Выбрать главу

— Не надо.

Служащий записал, сурово и неодобрительно поджав губы.

— По какому классу желаете хоронить?

— По третьему, — приказал дядя, который всегда ездил по железной дороге именно этим классом и даже не подозревал, что траурная церемония имеет гораздо больше разновидностей, а погребальный транспорт делится на семь классов. На минуту это недоразумение вернуло было мастеру похоронных дел некоторые иллюзии, но они быстро рассеялись. Дядя уступил только в вопросе о ручках гроба.

— Чтобы было легче носильщикам, — пояснил он. — А в остальном — седьмой класс.

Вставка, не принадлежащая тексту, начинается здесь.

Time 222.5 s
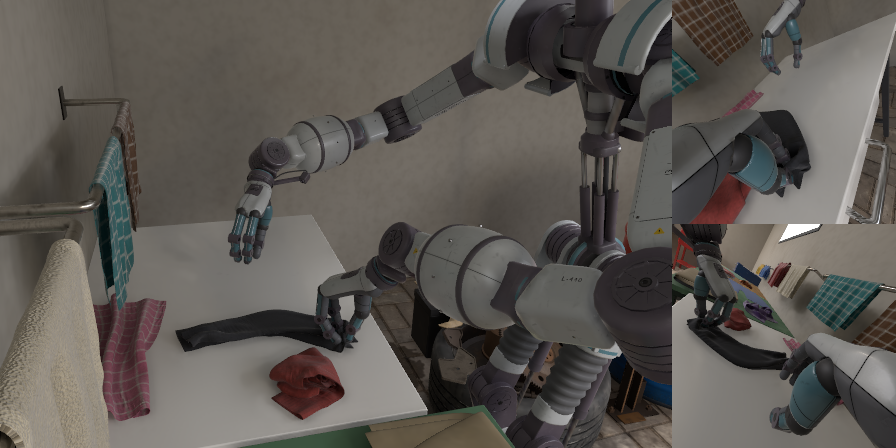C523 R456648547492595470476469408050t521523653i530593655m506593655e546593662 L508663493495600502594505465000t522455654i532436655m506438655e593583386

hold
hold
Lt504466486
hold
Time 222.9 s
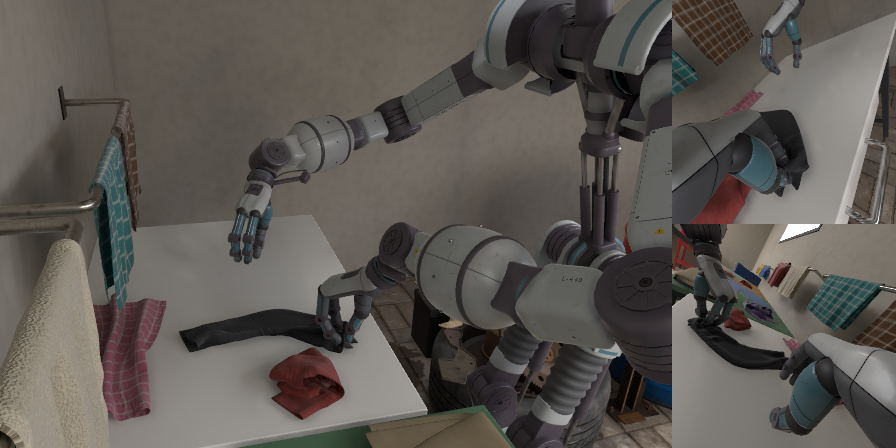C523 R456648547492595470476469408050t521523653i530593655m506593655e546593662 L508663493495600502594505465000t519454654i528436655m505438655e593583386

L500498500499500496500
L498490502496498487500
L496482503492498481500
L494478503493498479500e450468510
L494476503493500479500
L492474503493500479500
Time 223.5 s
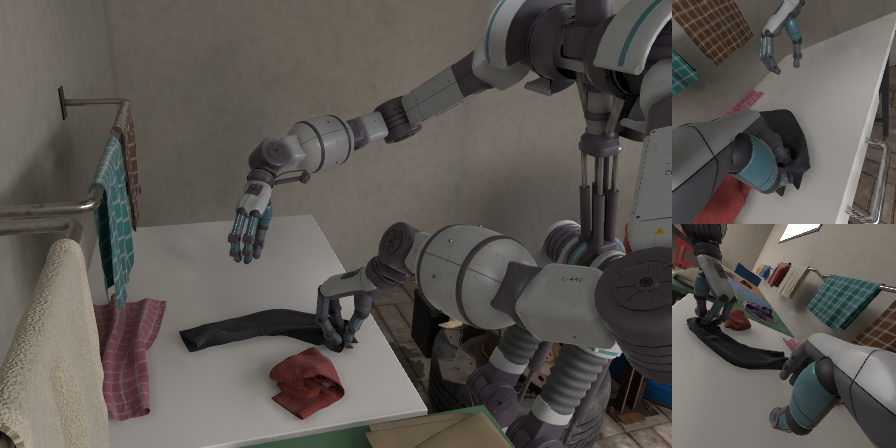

Служащий проводил нас до двери и сухо попрощался.

Так и прошло погребение, и больше на эту тему разговоров не заводили. Дядя высказался раз и навсегда, и возвращаться к этому было излишне. Когда он умер, его похоронили точно так же.

Мы — выходцы из деревни. Я часто повторяю про себя названия деревень: Сен-Жан-де-Брей, Шюэль, Шантекок, Мельруа, Сен-Жермен-де-Пре. Я раньше приезжал туда с отцом и матерью или с дядей. И хорошо помню эти деревушки; все они казались мне на одно лицо: церковь с колокольней под черепичной кровлей, приземистые домишки, грязные улочки с хлевами, сараями, амбарами, со стогами сена и кучами навоза, в которых яростно рылись куры. За плохонькими вывесками скрывались всякие лавчонки и прочие заведения: бакалея, булочная, кузница, кафе со своим очагом и длинными столами. И все это довольно бедно красками — серые стены, серые ставни, черный шифер, красновато-коричневая черепица. Лишь кое-где в окнах с наступлением лета вспыхивали красным пламенем герани в консервных банках или надтреснутых горшках — сажали их старушки, которым только это и оставалось в жизни. У остальных не было на цветы ни времени, ни охоты.

Мне говорили:

— Посмотри-ка! Это школа Жермены, это наш дом, а там была мастерская отца.

Или же:

— Когда я была маленькая, мы ходили по воскресеньям гулять вон туда, в ельник. Собирали землянику, ежевику…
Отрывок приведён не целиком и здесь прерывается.